Clifford Brown Memorial. Second pressing with the West 63rd label. I knew that. Still, the record and cover are mint. Actually, the back cover has some writing. VG++. Art Blakey, Blue Note 1508. Also a second press, West 63rd. I knew that.  Same as Clifford. Record is mint, cover has some writing on the back. Lou Donaldson, Here ‘Tis, New York USA, second pressing, with the ear and RVG in the dead wax. I don’t have an early pressing of this. Now I do. Introducing Johnny Griffin. West 63rd. Mint. What will I do? I have a Lexington Avenue pressing of this in VG condition. My guess? I’ll keep both. Milt Jackson, Lexington 1509. This one has a Lex on one side and West 63rd on the other. Still a nice upgrade from the one in my collection, which is a NY USA pressing, of all things. Sonny Rollins Volume 1. West 63rd.  Not original, but a second press in very nice shape. I’m sure I’ll keep it. And probably even listen to it.

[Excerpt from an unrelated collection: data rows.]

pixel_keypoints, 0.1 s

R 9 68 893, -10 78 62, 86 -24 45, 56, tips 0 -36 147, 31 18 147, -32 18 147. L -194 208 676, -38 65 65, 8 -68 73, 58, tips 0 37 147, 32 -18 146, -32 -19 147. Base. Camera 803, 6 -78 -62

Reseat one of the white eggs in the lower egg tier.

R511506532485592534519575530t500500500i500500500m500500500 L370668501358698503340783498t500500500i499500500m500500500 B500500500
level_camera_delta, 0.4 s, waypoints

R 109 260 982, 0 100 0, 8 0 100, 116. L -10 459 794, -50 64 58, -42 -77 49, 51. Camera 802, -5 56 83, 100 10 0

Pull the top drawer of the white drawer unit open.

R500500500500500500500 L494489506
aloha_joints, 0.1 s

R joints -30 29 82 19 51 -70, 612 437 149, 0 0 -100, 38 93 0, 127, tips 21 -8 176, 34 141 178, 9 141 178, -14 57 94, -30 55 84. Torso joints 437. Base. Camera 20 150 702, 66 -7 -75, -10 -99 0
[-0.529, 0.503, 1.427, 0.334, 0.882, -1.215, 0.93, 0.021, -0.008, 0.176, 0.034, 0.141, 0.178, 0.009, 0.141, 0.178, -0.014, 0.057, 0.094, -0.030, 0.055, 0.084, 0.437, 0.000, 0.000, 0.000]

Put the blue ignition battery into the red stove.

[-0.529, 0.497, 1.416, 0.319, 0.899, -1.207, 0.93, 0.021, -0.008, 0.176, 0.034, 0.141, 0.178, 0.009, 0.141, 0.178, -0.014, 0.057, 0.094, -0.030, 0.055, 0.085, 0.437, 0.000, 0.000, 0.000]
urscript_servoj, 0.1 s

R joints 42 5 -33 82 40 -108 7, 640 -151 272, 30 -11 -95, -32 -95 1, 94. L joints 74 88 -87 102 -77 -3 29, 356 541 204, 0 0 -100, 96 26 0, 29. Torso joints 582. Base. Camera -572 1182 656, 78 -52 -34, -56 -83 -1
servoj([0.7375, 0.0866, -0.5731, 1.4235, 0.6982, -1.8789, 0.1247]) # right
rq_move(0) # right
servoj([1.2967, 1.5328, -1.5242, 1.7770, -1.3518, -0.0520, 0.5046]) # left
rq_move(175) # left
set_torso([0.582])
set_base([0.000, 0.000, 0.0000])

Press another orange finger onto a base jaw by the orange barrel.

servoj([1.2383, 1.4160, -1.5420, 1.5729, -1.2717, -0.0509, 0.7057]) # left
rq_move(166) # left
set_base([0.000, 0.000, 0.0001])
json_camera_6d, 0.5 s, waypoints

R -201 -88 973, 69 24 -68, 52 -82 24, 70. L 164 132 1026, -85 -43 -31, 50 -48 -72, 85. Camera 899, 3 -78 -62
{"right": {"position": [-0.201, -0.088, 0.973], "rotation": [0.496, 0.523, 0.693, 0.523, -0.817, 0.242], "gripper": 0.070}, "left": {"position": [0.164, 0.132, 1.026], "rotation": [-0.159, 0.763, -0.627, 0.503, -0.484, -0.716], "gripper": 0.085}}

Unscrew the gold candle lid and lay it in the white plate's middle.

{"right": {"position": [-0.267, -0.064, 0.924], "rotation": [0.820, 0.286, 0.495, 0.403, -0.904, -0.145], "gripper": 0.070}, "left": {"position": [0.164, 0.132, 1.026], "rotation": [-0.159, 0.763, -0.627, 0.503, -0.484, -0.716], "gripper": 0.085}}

Here it is again. Cool Struttin’. There is a one-inch split on the spine and a couple of small creases on the cover. I’d grade it a safe VG++.  The record needs to be cleaned. It has a couple of small marks, probably from being put in and out of the jacket. It looks like it’s never been played. I’d rate it at safe VG++, but I’ll play it to make sure.

Keep going. Lou Donaldson, Blues Walk. Original. Beautiful cover. A touch of writing on the back. Original label, original pressing. VG++ for the record and the cover. Sweet. Definite improvement over the one in my collection. Donald Byrd, The Cat Walk. Original pressing in M- condition. Cover has some slight water damage, VG+. Dexter Gordon, Go. One of my favorite Blue Notes. Beautiful original in Mint condition, maybe VG++ for the cover. Someone wrote little bits on a lot of these. Dexter Calling. Another favorite. This one is definitely unplayed. The inner sleeve was on the side. Small writing on the front, but immaculate record. Yes, all of these are mono pressings, most of them originals. Ahhhh.

Went through the rest of the records, called my friend Danny, just went to post on Jazz Collector. Been busy. I didn’t necessarily want to post about the collection but . . . as soon as I logged onto eBay, the first record I saw was a copy of Meet Oliver Nelson on New Jazz and I just got off the phone with Danny and mentioned that record to him because it was part of this batch. In near mint condition, an original pressing. The copy on eBay just sold for $157. 50. This was among a few nice original non-Blue Note pressings, but the bulk of the value in the collection is definitely the Blue Notes mentioned above and the ones from the previous batch. In addition to the Oliver Nelson, there is a nice New Jersey pressing of Sonny Rollins Tenor Madness; a nice original black-label pressing of John Lewis and Sacha  Distel, Afternoon in Paris; a couple of original Stan Getz LPs, a Sonny Stitt on Roost, Lee Konitz on Verve, a few nice Pacific Jazz records, including an original Chet Baker. The rest of the records are mostly pressings from England and South America. A couple of these are quite cool as well, including an original Esquire Miles Davis and the Modern Jazz Giants.
Of course there is the question of what I will do with all these records, probably 180 or so in all, but that’s for another day. Now, I shall bask in the glow of owning these gems and I shall sit on my sofa and stare at them for awhile, letting it all sink in.